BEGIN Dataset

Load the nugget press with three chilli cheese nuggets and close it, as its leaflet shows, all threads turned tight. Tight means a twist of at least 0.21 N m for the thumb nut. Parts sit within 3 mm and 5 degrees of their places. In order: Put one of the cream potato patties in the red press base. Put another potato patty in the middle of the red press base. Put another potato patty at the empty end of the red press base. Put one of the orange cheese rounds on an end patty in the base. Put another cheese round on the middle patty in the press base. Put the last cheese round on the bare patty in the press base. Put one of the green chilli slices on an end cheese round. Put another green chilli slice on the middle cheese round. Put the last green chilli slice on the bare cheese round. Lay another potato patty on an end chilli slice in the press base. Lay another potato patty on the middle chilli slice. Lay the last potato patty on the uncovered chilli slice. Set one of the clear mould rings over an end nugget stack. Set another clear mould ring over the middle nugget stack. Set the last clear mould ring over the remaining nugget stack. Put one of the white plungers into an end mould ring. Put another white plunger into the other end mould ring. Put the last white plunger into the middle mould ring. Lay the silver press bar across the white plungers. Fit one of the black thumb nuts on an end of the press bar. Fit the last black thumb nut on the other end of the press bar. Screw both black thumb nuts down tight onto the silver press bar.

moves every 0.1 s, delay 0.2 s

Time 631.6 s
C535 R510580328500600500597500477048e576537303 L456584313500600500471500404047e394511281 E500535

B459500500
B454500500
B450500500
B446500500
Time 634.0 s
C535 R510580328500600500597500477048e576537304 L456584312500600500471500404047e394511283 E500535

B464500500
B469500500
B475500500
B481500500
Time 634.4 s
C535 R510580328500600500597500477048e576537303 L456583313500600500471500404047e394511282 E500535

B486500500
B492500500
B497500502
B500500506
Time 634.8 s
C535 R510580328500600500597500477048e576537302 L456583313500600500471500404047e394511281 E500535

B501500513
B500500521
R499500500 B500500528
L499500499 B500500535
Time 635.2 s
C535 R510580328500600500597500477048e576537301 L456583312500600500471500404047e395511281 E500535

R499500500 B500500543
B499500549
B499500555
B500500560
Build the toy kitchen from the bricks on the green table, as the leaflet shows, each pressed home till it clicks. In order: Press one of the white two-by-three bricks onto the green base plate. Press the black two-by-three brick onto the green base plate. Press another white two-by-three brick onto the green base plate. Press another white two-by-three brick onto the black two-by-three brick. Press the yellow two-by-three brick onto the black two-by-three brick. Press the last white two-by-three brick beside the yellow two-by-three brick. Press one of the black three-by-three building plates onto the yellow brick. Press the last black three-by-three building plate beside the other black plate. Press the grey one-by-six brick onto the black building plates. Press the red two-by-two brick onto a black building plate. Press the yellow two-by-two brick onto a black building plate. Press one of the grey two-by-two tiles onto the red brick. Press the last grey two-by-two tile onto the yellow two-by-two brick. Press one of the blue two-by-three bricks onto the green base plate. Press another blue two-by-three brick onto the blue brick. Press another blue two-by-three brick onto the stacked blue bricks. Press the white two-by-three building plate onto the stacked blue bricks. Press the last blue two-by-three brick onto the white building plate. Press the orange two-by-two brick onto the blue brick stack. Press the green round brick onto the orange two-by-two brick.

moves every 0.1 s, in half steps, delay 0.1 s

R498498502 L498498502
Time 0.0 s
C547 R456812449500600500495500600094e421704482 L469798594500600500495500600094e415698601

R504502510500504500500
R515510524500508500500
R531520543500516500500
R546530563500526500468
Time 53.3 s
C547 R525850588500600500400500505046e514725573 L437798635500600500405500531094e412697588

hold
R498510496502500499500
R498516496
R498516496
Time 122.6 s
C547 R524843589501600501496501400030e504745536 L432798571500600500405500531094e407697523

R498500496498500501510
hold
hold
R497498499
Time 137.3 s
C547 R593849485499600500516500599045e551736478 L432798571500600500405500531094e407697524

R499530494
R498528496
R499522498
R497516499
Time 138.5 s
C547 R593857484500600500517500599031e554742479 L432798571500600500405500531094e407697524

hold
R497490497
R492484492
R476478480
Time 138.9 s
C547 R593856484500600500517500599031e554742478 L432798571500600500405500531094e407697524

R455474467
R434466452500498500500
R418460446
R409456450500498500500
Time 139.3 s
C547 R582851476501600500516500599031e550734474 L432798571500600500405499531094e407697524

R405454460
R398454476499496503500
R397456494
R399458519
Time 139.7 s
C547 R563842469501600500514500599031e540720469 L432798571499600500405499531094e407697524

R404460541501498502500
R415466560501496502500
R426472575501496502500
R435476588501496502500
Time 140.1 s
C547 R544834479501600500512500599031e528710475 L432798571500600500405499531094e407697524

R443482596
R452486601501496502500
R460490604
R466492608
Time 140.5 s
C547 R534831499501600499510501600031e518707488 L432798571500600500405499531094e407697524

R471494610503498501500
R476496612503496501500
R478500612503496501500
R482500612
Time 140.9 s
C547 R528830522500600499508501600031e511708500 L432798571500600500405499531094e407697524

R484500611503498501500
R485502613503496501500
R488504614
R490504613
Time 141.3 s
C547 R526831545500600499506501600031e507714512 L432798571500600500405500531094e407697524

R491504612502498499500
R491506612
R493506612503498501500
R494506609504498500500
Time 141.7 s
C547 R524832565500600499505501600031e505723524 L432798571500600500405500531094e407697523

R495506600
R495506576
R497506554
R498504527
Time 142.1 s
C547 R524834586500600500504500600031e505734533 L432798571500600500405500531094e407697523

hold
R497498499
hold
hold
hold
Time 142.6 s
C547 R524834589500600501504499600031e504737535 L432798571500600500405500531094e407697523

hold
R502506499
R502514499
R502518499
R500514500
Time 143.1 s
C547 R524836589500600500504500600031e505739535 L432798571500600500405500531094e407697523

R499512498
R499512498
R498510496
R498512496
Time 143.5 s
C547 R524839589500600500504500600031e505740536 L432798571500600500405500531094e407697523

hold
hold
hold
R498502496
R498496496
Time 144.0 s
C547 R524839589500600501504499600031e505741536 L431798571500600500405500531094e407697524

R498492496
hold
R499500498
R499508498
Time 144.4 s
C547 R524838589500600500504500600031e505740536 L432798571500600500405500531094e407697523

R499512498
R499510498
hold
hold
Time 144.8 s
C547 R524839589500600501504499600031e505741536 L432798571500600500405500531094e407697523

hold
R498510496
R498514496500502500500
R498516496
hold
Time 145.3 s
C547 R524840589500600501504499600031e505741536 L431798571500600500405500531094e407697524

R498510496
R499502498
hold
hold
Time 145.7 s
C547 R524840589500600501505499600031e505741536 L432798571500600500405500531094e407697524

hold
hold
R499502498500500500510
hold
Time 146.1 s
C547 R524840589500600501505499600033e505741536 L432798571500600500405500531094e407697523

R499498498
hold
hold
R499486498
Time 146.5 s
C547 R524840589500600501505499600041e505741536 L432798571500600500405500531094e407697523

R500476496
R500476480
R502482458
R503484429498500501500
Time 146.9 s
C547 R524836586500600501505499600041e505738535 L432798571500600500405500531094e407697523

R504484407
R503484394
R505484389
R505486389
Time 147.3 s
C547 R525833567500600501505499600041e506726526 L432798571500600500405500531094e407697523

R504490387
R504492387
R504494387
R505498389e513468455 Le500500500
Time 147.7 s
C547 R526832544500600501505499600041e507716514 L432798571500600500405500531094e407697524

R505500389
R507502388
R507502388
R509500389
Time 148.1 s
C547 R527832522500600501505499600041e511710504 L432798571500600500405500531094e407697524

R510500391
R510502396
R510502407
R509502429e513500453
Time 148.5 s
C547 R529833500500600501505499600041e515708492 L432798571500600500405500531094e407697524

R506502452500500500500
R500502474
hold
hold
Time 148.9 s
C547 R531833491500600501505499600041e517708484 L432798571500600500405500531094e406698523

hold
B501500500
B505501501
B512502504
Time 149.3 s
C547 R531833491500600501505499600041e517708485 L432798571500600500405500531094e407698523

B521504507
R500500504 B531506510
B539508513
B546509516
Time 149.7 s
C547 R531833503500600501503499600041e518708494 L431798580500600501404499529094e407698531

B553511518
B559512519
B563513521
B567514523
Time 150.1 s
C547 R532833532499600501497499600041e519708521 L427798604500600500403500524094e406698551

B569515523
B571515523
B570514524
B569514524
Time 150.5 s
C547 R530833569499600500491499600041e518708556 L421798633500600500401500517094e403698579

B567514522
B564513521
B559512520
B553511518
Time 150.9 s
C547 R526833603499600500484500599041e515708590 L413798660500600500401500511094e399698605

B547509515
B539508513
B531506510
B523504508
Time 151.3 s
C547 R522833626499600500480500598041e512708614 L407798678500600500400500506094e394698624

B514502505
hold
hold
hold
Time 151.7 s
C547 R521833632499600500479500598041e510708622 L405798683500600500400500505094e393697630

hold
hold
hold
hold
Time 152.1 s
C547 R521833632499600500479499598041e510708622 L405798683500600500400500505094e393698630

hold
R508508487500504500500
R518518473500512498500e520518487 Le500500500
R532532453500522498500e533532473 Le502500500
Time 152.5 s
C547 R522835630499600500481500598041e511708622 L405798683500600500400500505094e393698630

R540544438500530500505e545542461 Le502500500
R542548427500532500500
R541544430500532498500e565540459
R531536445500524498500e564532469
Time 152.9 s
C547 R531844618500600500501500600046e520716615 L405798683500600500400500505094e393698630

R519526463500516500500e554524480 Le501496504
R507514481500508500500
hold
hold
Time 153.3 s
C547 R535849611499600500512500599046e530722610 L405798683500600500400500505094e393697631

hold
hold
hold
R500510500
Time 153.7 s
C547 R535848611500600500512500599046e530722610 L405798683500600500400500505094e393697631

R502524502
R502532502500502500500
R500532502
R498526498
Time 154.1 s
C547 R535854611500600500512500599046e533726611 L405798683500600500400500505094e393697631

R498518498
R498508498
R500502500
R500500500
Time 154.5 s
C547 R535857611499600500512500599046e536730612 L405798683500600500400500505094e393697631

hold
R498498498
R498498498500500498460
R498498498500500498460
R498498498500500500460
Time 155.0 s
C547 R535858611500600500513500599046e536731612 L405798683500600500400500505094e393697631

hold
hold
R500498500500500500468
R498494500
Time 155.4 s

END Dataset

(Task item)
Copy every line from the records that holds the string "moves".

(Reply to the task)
moves every 0.1 s, delay 0.2 s
moves every 0.1 s, in half steps, delay 0.1 s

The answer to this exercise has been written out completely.